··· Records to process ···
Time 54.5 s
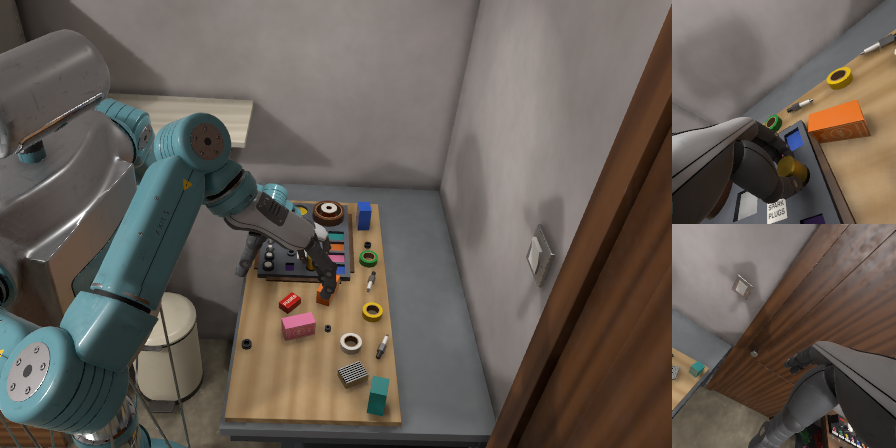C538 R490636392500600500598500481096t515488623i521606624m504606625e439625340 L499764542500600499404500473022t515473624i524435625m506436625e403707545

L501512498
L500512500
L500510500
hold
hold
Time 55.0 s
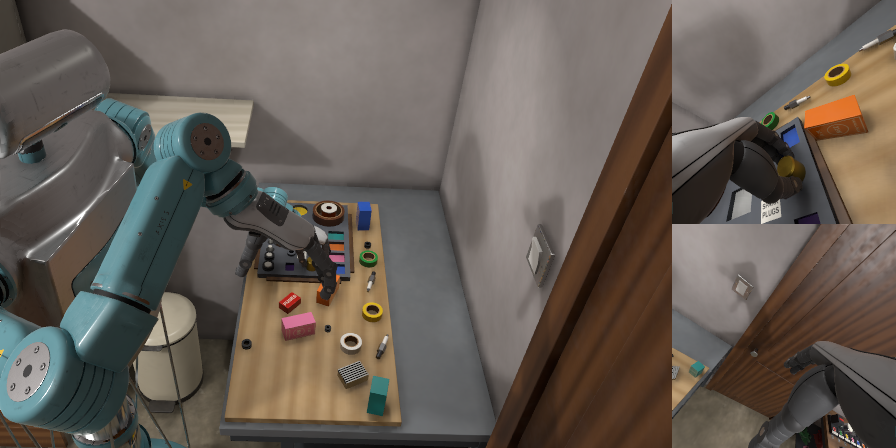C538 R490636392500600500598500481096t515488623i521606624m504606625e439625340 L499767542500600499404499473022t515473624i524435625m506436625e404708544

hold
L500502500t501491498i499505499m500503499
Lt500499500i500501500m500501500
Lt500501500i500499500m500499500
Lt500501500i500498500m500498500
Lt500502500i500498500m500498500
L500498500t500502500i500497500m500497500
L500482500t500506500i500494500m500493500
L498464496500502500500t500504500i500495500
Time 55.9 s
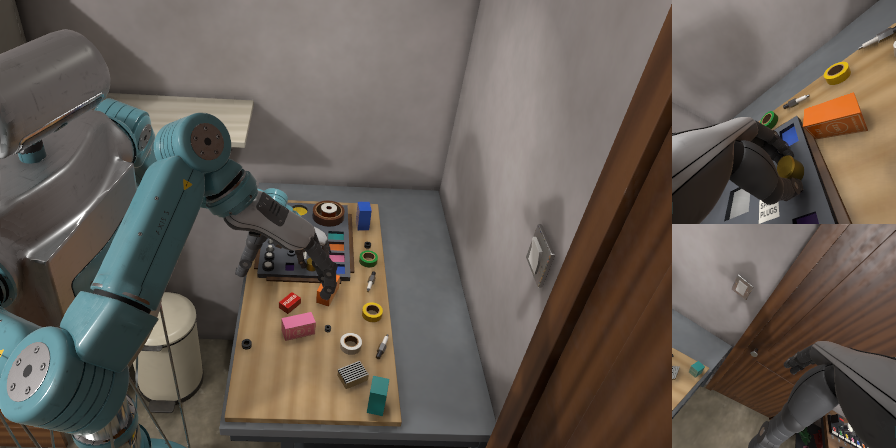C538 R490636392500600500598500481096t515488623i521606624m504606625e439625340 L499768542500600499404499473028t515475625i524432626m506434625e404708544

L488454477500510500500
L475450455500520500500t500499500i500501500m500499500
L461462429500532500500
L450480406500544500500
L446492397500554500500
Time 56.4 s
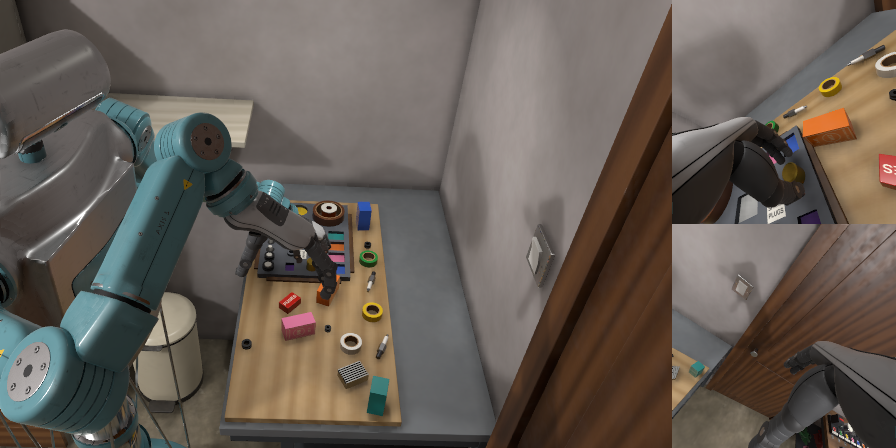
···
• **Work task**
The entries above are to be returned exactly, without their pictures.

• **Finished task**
Time 54.5 s
C538 R490636392500600500598500481096t515488623i521606624m504606625e439625340 L499764542500600499404500473022t515473624i524435625m506436625e403707545

L501512498
L500512500
L500510500
hold
hold
Time 55.0 s
C538 R490636392500600500598500481096t515488623i521606624m504606625e439625340 L499767542500600499404499473022t515473624i524435625m506436625e404708544

hold
L500502500t501491498i499505499m500503499
Lt500499500i500501500m500501500
Lt500501500i500499500m500499500
Lt500501500i500498500m500498500
Lt500502500i500498500m500498500
L500498500t500502500i500497500m500497500
L500482500t500506500i500494500m500493500
L498464496500502500500t500504500i500495500
Time 55.9 s
C538 R490636392500600500598500481096t515488623i521606624m504606625e439625340 L499768542500600499404499473028t515475625i524432626m506434625e404708544

L488454477500510500500
L475450455500520500500t500499500i500501500m500499500
L461462429500532500500
L450480406500544500500
L446492397500554500500
Time 56.4 s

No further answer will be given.